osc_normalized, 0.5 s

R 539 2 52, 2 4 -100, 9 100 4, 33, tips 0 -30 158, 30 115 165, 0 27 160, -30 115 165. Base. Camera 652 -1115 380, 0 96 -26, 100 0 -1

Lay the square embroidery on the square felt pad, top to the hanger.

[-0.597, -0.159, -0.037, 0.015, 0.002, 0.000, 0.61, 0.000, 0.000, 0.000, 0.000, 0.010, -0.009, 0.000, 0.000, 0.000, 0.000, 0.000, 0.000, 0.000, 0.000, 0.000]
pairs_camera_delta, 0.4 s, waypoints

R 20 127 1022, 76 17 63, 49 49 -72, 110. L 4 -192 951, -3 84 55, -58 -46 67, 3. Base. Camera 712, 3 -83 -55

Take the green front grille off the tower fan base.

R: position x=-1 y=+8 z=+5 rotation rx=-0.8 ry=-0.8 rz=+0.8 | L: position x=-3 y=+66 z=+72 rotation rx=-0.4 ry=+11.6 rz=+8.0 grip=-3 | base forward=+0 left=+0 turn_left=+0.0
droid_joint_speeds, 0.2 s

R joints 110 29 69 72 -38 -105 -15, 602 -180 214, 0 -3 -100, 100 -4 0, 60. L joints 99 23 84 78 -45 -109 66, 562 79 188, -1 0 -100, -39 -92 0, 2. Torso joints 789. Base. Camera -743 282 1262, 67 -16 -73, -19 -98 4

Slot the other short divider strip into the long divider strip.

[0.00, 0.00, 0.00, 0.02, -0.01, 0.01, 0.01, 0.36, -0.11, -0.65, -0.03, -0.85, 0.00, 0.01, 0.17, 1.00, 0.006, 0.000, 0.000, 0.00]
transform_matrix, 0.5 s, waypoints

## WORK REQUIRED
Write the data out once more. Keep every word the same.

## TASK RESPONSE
osc_normalized, 0.5 s

R 539 2 52, 2 4 -100, 9 100 4, 33, tips 0 -30 158, 30 115 165, 0 27 160, -30 115 165. Base. Camera 652 -1115 380, 0 96 -26, 100 0 -1

Lay the square embroidery on the square felt pad, top to the hanger.

[-0.597, -0.159, -0.037, 0.015, 0.002, 0.000, 0.61, 0.000, 0.000, 0.000, 0.000, 0.010, -0.009, 0.000, 0.000, 0.000, 0.000, 0.000, 0.000, 0.000, 0.000, 0.000]
pairs_camera_delta, 0.4 s, waypoints

R 20 127 1022, 76 17 63, 49 49 -72, 110. L 4 -192 951, -3 84 55, -58 -46 67, 3. Base. Camera 712, 3 -83 -55

Take the green front grille off the tower fan base.

R: position x=-1 y=+8 z=+5 rotation rx=-0.8 ry=-0.8 rz=+0.8 | L: position x=-3 y=+66 z=+72 rotation rx=-0.4 ry=+11.6 rz=+8.0 grip=-3 | base forward=+0 left=+0 turn_left=+0.0
droid_joint_speeds, 0.2 s

R joints 110 29 69 72 -38 -105 -15, 602 -180 214, 0 -3 -100, 100 -4 0, 60. L joints 99 23 84 78 -45 -109 66, 562 79 188, -1 0 -100, -39 -92 0, 2. Torso joints 789. Base. Camera -743 282 1262, 67 -16 -73, -19 -98 4

Slot the other short divider strip into the long divider strip.

[0.00, 0.00, 0.00, 0.02, -0.01, 0.01, 0.01, 0.36, -0.11, -0.65, -0.03, -0.85, 0.00, 0.01, 0.17, 1.00, 0.006, 0.000, 0.000, 0.00]
transform_matrix, 0.5 s, waypoints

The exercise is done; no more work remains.